US District Judge Royce Lamberth also tucked a lesson on the three branches of government inside Tuesday’s ruling, cautioning that the system of checks and balances established by the US Constitution must remain intact if the nation is going to continue to thrive.

Lamberth granted the temporary restraining order for the US Agency for Global Media to disburse money for April 2025 for Radio Free Europe/Radio Liberty pending the outcome of a lawsuit seeking to keep the station on the air. He said the Trump administration could not unilaterally revoke funding approved by Congress.

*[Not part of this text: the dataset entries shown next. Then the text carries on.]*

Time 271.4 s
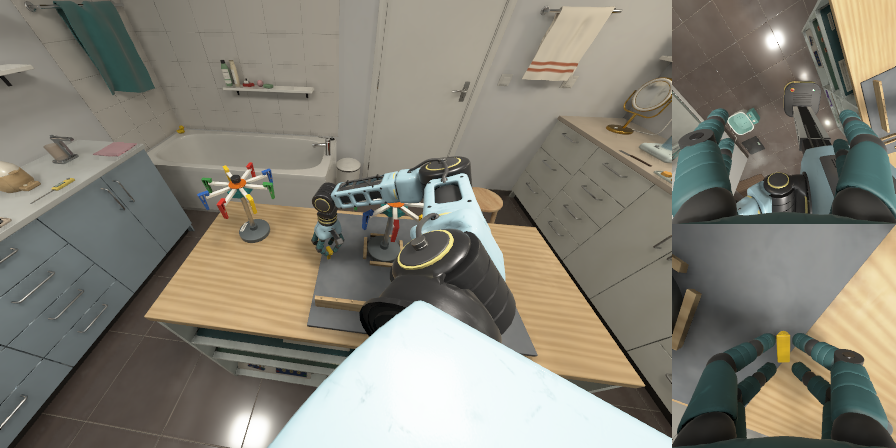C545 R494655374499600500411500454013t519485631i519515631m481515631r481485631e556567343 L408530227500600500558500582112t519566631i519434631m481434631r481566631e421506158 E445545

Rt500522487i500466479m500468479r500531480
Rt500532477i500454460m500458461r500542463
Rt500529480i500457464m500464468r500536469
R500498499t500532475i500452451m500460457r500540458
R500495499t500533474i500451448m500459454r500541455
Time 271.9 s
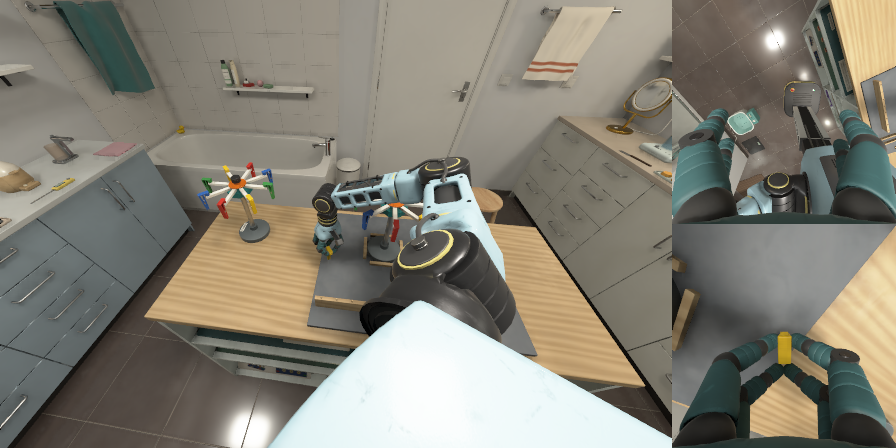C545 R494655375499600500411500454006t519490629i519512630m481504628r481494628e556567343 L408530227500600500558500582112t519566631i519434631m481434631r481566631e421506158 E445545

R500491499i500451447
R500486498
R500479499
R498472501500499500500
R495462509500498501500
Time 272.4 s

“In interviews, podcasts, and op-eds, people from both inside and outside government have variously accused the courts — myself included — of fomenting a constitutional crisis, usurping the Article II powers of the Presidency, undercutting the popular will, or dictating how Executive agencies can and should be run,” wrote Lamberth, who was appointed by President Ronald Reagan.

Those notions reflect a “fundamental misunderstanding” of the role of the federal judiciary and of the Constitution itself, he said.

“Reasonable people can reach different conclusions in complicated legal disputes such as this,” Lamberth wrote, and that’s why the appellate courts exist. The administration could also ask Congress to pull back the funds, he noted.

Attorneys for the media outlet say President Donald Trump’s administration has terminated nearly all of its contracts with freelance journalists, missed payments on leases and furloughed 122 employees. They warn that more employees will be furloughed and more contracts will be canceled on May 1 if funding isn’t restored.

“By the end of May, RFE/RL will be forced to cancel the contracts supporting its core live news broadcasting and reporting operations. In June 2025, RFE/RL will almost entirely cease its operations,” plaintiffs’ lawyers wrote.

Government attorneys argued that the judge doesn’t have jurisdiction over what amounts to a contract dispute that belongs in the Court of Federal Claims.

“Plaintiff seeks to place this Court as the arbiter of the grant agreement terms between the parties. But doing so would put the Court in an improper policymaking role,” they wrote.

Radio Free Europe/Radio Liberty started broadcasting during the Cold War. Its programs are aired in 27 languages in 23 countries across Eastern Europe, Central Asia and the Middle East. Its corporate headquarters are in Washington; its journalistic headquarters are based in the Czech Republic.

The Trump administration has tried to make deep cuts at other government-operated, pro-democracy media outlets, including Voice of America.

On April 22, however, Lamberth agreed to block the administration from dismantling Voice of America. The judge ruled that the administration illegally required Voice of America to cease operations for the first time since its World War II-era inception.

Congress makes the laws, but they must be signed by the president to take effect, Lamberth wrote in Tuesday’s ruling, and that’s exactly what happened in March when Trump signed the continuing resolution that allocated the grant funding to the government-operated media outlets.

Federal judges take an oath to render their decisions impartially, and Lamberth said he doesn’t have a stake in the outcome of this case. He also said he doesn’t have any animosity toward the president nor loyalty to the media outlets.

But the role of the courts is to interpret the laws of the Constitution and declare what the law is, he said – and unlike the executive branch, the courts have no means to independently enforce those laws.

By issuing the ruling, “I am humbly fulfilling my small part in this very constitutional paradigm – a framework that has propelled the United States to heights of greatness, liberty and prosperity unparalleled in the history of the world for nearly 250 years,” Lamberth wrote. “If our nation is to thrive for another 250 years, each co-equal branch of government must be willing to courageously exert the authority entrusted to it by our Founders.”